- Born: 8 November 1823 St Pancras, London
- Died: 5 January 1892 (aged 68) Brixton, London
- Education: King's College School
- Occupation: Chemist
- Spouse: Ellen Labatt (d. 1901)
- Father: Dr. Adolphus Bernays

= Albert James Bernays =

Albert James Bernays (8 November 1823 – 5 January 1892) was a British chemist. He was the son of Dr. Adolphus Bernays (d. 22 December 1864), modern languages Professor at King's College, London.

==Life==
Bernays was educated at King's College School, and studied chemistry with C. Remigius Fresenius, and afterwards, with Justus Liebig at Giessen, where he graduated PhD. His doctoral thesis was probably a paper on limonin, a bitter principle which he discovered in the pips of oranges and lemons (published in Buchner's Repertorium für die Pharmacie and abstracted in Liebig's Annalen, 1841, xl. 317). In 1845, he began his career as an analyst and lecturer on chemistry in Derby, and became known for his interest in questions concerning food and hygiene. In 1851, he served as a juror at the Great Exhibition. In 1852, he published the first edition of Household Chemistry, a popular work, of which the fourth edition, published in 1862, was called The Science of Home Life, and the seventh edition, published in 1869, The Student's Chemistry. In 1855 Bernays was appointed to the lectureship in chemistry at St Mary's Hospital, London; he resigned in 1860, and accepted a similar post at St. Thomas's Hospital, which he retained till his death. Bernays was also public analyst to St. Giles's, Camberwell, and St. Saviours, Southwark, was for many years chemist and analyst to the Kent Water Company, and sometime examiner to the Royal College of Physicians. He died from bronchitis at Acre House, Brixton, on 5 January 1892, and was by his own desire cremated at Woking.

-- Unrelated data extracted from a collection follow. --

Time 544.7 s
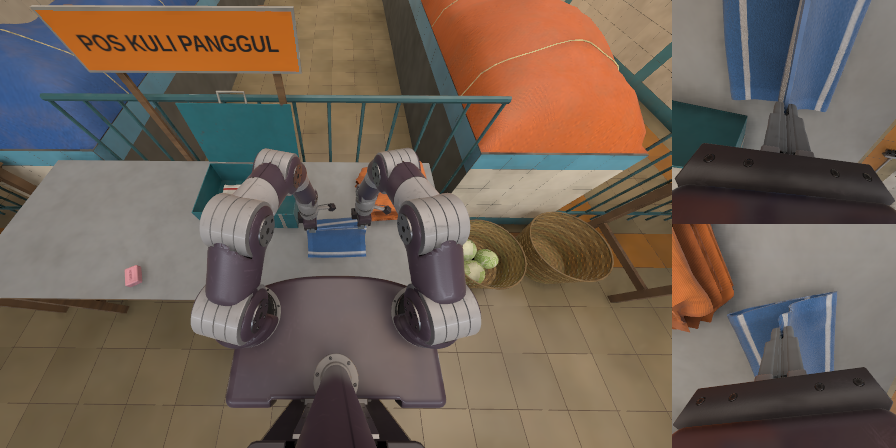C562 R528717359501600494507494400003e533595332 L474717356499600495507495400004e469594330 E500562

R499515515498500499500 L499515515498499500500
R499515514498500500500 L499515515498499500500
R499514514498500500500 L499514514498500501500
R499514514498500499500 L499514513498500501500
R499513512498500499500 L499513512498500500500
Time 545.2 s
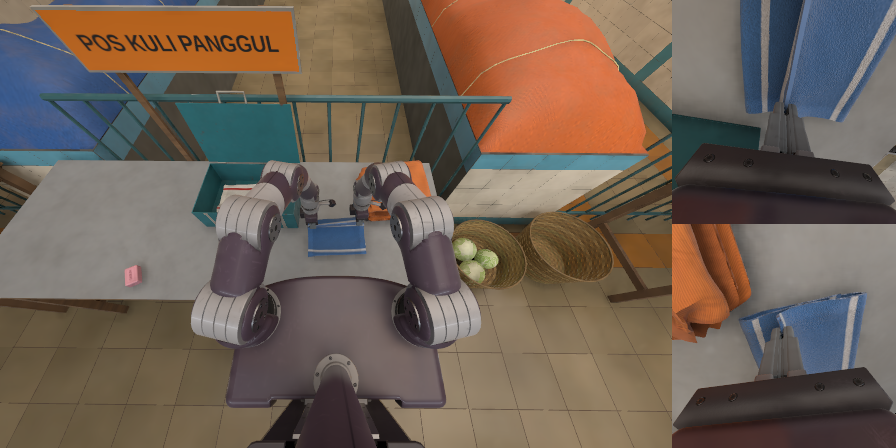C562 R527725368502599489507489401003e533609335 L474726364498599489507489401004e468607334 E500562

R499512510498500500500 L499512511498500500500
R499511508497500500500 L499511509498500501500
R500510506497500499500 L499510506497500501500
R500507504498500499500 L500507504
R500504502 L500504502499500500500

Bernays was a genial man and a capable and popular teacher; he took a great interest in social matters generally, and gave over a thousand free public lectures during his lifetime. Besides the works mentioned above he published a small manual on food in 1876, an essay on The Moderate Use of Alcohol True Temperance, published in the Contemporary Review and reprinted with essays by others in The Alcohol Question, various editions of Notes for Students in Chemistry, and miscellaneous lectures on agricultural chemistry and other subjects. He also carried out investigations on the atmosphere of Cornish mines and on dangerous trades, and made inventions in water filtration. He was a fellow of the Chemical Society and of the Institute of Chemistry.

==Family==
He married Ellen Labatt, daughter of Benjamin Evans; she died on 6 February 1901 (Times, 8 February 1901). One of his brothers was Lewis Adolphus Bernays, notable public servant in Queensland, Australia.